Melum looks forward to hunting after opening weekend because it’s more peaceful once the crowds depart. “It feels like you’re bowhunting with a rifle,” he said. “The deer are moving on their own again.”
He killed a buck on a Friday afternoon three or four years ago, and then got one about 8 a.m. on Friday (the season’s seventh day) the past two seasons. “Same time, same place,” Melum said. “I wait until there’s legal shooting light before leaving the cabin, and then I still-hunt real slowly out to a ridge overlooking a swamp. I don’t like walking out in the dark because if you spook a deer you can’t see it. Once I get where I’m going, I find a fallen tree, lean my rifle against a tree or branch, and wait. It’s like sitting in a chair.”
Melum thought he was “hallucinating” when he heard a buck grunting less than 10 minutes after he sat down Nov. 28. He saw movement soon after, and a mature nine-point buck stepped out of some pines in the marsh. After shooting the buck at about 70 yards with his .270 rifle, he spotted a smaller buck fleeing the scene.

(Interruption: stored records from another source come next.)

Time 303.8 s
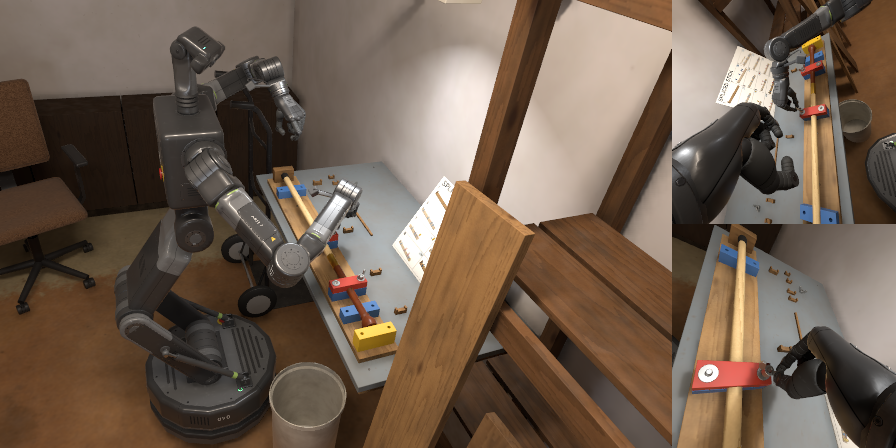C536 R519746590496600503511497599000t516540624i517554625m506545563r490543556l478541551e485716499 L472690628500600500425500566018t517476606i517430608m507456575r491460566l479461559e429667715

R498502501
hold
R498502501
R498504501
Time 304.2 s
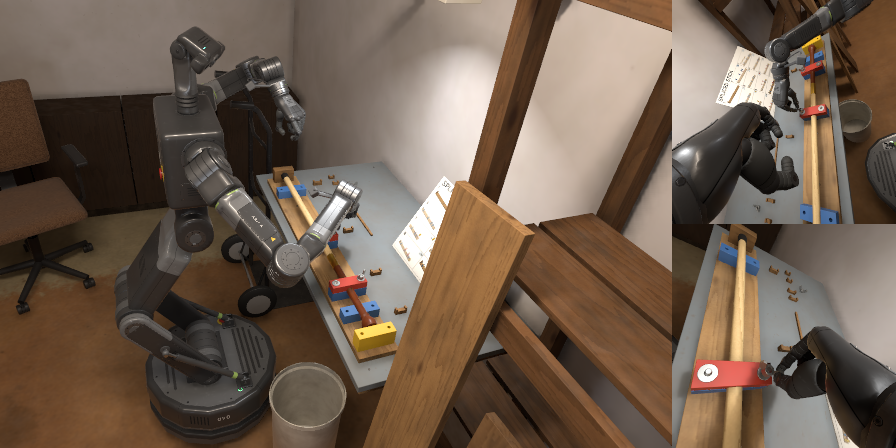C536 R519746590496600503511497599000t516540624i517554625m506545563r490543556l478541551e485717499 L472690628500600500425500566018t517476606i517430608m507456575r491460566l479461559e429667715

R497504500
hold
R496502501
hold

When he reached his buck, he noticed its antlers resembled a pair of shed antlers he found during the spring turkey season. After dragging the deer to camp, he compared its antlers to the sheds.
“They were a perfect match, right down to the same broken brow tine,” Melum said.
Later that day about 125 miles to the southwest, Doug Duren shot a mature nine-point buck on his family’s property near Cazenovia, Wisconsin, in Richland County. Much like Melum, Duren also alternates between still-hunting and stand-hunting after opening weekend.
He never fired a shot opening weekend, recalling that fog reduced visibility to about 75 yards much of Nov. 22. The fog lifted before the next morning, but by 11 a.m., a rainstorm moved in.
“We have a lot of deer around there, but this year was the slowest opener I remember,” Duren said. “I didn’t hear much shooting, and our group never killed a deer opening weekend. I figured things had to improve later in the week. Judging by the gunshots, hunters in our area did better after Thanksgiving than opening weekend.”
Duren was with two others when he pushed the nine-pointer past one of them while still-hunting. Unfortunately, one of his partners wounded the buck and they had to trail it. Duren eventually sneaked up on it late in the day, and fired a fatal shot when it jumped from a patch of tall grass.
“That was one of the better days I’ve ever had hunting,” Duren said. “The deer were back in their natural patterns. That’s why I always try to get out later in the season.”